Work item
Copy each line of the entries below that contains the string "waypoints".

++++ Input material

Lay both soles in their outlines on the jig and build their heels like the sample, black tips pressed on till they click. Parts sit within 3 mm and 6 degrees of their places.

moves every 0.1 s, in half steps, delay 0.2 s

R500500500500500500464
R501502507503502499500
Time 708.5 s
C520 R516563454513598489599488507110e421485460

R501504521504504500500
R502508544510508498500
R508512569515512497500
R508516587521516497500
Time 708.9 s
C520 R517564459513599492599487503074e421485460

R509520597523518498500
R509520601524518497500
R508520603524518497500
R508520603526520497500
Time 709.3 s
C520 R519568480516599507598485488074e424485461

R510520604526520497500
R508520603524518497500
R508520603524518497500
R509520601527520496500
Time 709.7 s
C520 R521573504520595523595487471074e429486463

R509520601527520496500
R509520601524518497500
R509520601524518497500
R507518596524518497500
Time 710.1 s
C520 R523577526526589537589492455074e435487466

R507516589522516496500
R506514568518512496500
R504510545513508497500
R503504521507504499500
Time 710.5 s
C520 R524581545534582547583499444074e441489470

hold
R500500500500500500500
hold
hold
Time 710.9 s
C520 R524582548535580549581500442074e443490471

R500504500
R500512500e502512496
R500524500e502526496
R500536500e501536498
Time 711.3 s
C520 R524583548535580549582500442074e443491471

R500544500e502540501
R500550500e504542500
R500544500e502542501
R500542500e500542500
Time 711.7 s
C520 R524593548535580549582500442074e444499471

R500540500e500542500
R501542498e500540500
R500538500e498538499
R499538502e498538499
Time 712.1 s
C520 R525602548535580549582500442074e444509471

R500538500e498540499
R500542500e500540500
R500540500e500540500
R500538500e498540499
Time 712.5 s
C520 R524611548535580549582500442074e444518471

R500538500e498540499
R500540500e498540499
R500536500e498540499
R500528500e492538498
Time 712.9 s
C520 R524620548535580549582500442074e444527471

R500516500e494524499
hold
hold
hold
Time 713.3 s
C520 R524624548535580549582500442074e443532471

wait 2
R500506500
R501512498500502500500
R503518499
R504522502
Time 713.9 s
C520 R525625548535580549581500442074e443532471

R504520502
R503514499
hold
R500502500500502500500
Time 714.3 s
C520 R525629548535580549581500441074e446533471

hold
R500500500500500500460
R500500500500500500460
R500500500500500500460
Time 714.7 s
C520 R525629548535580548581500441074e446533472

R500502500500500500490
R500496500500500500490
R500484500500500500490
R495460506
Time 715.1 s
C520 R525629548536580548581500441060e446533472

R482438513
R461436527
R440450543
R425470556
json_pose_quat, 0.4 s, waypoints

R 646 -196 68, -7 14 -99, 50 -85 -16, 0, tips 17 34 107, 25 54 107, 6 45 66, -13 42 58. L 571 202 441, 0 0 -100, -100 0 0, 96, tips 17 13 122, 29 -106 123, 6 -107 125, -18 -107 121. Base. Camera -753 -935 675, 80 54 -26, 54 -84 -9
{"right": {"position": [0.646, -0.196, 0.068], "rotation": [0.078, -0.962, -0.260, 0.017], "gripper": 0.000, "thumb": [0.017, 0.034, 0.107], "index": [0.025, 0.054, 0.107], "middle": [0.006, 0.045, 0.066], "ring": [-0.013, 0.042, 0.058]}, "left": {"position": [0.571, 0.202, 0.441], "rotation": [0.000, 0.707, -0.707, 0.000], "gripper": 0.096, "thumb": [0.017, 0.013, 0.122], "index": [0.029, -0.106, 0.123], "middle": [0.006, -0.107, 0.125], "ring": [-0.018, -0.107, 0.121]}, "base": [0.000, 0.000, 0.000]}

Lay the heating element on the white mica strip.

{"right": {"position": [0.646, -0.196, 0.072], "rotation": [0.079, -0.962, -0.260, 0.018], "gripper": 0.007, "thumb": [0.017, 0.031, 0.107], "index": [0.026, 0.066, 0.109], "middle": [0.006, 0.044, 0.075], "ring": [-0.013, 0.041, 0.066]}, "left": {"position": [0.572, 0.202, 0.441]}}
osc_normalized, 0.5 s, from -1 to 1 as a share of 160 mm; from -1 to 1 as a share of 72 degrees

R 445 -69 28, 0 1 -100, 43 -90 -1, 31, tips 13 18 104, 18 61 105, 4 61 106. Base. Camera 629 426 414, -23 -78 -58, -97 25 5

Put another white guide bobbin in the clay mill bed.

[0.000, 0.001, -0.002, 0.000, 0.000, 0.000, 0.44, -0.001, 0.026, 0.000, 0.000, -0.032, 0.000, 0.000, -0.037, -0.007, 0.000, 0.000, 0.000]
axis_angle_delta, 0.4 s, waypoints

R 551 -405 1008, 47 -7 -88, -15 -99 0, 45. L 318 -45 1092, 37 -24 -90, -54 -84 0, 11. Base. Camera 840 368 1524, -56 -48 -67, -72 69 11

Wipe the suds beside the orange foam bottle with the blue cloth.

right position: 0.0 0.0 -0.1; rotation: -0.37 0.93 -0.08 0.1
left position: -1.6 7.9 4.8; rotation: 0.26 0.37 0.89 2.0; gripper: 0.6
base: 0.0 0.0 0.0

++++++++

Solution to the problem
json_pose_quat, 0.4 s, waypoints
axis_angle_delta, 0.4 s, waypoints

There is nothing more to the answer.